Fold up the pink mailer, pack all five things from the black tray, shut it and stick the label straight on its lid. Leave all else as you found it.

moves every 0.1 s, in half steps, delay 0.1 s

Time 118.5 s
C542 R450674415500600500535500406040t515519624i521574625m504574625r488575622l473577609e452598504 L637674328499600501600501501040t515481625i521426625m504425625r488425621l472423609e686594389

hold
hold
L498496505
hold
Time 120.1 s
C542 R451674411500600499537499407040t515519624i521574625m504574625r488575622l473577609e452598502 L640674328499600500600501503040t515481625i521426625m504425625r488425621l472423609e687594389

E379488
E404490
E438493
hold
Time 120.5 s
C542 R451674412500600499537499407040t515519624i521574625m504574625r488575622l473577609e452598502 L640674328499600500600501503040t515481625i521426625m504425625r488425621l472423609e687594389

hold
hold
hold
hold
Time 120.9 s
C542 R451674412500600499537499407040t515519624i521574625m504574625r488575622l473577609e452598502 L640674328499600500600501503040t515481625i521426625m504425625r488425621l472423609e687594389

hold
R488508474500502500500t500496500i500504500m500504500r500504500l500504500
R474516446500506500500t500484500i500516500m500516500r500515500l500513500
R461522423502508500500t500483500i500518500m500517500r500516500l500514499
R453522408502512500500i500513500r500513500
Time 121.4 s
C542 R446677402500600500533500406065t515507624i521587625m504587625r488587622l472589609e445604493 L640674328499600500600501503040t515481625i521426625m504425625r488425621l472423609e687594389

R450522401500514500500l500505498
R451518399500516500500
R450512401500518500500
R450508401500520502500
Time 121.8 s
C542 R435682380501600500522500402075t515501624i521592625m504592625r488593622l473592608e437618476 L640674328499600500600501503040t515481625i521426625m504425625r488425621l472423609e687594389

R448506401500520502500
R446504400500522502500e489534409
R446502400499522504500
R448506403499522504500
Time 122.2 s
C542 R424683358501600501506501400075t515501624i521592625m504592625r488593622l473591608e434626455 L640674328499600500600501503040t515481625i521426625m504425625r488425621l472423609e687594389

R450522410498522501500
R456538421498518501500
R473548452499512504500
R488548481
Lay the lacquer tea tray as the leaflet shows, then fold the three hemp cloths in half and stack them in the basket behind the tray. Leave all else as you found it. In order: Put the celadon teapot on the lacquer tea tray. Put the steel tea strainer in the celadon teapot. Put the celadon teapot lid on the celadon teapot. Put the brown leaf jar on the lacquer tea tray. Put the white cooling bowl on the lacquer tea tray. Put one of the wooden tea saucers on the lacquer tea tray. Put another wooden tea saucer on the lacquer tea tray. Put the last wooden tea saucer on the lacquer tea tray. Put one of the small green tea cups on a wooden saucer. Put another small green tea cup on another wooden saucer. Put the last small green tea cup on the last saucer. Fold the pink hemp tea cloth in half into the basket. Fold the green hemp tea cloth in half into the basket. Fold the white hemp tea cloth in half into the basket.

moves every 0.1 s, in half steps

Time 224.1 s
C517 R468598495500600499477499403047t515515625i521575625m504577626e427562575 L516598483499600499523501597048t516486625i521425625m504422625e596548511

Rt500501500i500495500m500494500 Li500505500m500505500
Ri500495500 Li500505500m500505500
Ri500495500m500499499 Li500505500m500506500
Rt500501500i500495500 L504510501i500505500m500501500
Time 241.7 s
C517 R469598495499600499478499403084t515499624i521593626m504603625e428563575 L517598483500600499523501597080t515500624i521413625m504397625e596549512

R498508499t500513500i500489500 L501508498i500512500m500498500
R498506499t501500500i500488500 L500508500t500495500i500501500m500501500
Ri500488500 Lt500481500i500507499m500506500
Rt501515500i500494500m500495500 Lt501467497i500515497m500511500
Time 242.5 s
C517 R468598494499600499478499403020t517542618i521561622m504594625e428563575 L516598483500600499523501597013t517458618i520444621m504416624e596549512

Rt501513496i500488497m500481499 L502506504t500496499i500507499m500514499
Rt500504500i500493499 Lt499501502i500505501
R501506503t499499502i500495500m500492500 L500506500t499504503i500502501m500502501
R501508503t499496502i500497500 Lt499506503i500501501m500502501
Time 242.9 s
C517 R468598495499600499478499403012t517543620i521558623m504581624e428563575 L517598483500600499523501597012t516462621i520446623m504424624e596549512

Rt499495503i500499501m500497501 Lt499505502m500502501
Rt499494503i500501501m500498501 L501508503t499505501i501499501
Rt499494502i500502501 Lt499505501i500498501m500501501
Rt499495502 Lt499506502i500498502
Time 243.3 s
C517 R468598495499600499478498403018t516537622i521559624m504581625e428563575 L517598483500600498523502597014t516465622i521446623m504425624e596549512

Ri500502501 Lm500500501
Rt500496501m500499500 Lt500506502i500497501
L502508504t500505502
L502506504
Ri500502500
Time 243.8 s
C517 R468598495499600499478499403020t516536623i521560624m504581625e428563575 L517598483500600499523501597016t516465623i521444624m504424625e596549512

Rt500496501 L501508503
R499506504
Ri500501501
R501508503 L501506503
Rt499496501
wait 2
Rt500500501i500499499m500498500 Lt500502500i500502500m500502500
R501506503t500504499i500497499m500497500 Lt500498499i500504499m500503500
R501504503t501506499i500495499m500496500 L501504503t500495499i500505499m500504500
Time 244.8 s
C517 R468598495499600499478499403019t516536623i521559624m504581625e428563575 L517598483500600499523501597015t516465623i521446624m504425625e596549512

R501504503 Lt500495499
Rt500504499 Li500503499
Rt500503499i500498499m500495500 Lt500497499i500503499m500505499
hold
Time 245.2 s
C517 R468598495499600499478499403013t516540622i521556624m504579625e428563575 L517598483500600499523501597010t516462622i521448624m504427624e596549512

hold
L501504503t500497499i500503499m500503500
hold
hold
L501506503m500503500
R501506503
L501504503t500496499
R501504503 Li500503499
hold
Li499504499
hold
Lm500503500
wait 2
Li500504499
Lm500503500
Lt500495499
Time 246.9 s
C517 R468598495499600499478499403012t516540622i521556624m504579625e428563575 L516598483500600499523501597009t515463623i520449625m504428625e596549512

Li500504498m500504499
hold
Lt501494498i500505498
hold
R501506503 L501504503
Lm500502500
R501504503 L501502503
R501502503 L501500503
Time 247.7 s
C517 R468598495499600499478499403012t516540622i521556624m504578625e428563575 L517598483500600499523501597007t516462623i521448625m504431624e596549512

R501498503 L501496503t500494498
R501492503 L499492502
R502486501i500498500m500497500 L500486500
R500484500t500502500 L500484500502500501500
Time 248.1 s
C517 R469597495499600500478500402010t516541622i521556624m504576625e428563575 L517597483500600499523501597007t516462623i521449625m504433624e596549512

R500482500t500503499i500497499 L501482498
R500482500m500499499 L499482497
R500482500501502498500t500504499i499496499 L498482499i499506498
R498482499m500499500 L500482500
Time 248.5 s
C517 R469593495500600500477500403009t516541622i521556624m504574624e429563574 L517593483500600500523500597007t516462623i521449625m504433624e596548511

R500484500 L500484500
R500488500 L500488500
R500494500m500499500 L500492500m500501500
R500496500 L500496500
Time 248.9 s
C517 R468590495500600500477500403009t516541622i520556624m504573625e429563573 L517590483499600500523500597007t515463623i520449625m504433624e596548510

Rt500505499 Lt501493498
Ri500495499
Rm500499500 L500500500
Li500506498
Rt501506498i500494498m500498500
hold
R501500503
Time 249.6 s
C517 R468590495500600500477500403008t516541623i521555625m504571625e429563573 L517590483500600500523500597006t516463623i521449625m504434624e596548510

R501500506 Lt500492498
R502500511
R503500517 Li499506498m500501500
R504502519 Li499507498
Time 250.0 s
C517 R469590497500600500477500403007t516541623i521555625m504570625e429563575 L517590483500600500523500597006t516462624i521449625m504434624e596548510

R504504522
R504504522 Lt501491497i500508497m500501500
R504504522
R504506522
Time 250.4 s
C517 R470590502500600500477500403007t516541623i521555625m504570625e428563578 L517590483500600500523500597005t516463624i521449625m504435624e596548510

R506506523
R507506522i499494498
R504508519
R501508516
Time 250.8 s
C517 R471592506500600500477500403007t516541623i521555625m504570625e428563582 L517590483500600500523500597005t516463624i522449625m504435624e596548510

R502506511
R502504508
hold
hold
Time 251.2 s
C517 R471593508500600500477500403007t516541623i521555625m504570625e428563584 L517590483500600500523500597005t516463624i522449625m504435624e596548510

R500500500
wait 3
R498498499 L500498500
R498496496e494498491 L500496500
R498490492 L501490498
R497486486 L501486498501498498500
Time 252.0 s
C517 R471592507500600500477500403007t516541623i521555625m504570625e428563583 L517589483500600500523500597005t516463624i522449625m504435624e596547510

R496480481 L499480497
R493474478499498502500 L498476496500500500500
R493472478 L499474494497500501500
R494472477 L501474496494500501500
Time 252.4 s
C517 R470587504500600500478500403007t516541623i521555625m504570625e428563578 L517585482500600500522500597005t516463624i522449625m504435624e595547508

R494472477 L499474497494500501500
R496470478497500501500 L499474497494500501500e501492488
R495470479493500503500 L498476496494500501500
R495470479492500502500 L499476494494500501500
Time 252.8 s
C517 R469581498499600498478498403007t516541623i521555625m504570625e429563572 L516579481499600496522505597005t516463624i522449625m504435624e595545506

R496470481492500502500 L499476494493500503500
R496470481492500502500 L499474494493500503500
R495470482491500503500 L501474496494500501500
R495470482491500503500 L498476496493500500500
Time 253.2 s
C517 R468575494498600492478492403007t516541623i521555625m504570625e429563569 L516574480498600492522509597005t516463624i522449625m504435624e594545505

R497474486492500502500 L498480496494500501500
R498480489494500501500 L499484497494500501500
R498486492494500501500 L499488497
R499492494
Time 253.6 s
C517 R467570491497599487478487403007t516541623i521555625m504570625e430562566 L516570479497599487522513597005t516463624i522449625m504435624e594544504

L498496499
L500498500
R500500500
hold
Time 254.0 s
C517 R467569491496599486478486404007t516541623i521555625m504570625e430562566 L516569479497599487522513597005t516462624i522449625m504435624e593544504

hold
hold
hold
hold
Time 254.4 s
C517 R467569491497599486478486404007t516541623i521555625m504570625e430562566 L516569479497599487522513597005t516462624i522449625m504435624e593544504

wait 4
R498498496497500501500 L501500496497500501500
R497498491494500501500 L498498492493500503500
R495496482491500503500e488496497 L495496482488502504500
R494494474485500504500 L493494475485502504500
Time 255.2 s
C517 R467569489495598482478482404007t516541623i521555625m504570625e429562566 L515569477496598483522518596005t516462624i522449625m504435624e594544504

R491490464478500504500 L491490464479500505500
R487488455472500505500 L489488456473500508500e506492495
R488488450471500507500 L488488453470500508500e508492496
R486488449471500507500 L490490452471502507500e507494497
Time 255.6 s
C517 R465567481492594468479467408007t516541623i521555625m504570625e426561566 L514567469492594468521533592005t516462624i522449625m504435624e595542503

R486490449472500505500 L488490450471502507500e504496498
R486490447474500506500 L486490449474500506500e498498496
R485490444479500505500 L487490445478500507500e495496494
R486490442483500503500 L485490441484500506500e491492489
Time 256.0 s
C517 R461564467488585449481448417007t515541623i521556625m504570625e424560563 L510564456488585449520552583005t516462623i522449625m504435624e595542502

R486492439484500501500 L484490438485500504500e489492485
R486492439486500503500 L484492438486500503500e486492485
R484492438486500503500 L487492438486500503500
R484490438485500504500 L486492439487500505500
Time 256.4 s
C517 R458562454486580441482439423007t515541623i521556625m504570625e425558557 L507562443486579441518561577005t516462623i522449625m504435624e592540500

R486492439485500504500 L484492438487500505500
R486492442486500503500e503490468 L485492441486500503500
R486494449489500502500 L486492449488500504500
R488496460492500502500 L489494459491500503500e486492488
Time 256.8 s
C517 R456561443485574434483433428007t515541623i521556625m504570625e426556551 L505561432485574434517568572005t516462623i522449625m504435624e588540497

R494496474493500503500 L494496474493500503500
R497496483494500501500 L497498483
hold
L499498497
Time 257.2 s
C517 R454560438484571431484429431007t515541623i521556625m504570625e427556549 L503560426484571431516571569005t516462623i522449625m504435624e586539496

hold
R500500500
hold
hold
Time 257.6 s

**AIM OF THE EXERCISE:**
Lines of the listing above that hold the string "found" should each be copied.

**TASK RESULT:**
Fold up the pink mailer, pack all five things from the black tray, shut it and stick the label straight on its lid. Leave all else as you found it.
Lay the lacquer tea tray as the leaflet shows, then fold the three hemp cloths in half and stack them in the basket behind the tray. Leave all else as you found it. In order: Put the celadon teapot on the lacquer tea tray. Put the steel tea strainer in the celadon teapot. Put the celadon teapot lid on the celadon teapot. Put the brown leaf jar on the lacquer tea tray. Put the white cooling bowl on the lacquer tea tray. Put one of the wooden tea saucers on the lacquer tea tray. Put another wooden tea saucer on the lacquer tea tray. Put the last wooden tea saucer on the lacquer tea tray. Put one of the small green tea cups on a wooden saucer. Put another small green tea cup on another wooden saucer. Put the last small green tea cup on the last saucer. Fold the pink hemp tea cloth in half into the basket. Fold the green hemp tea cloth in half into the basket. Fold the white hemp tea cloth in half into the basket.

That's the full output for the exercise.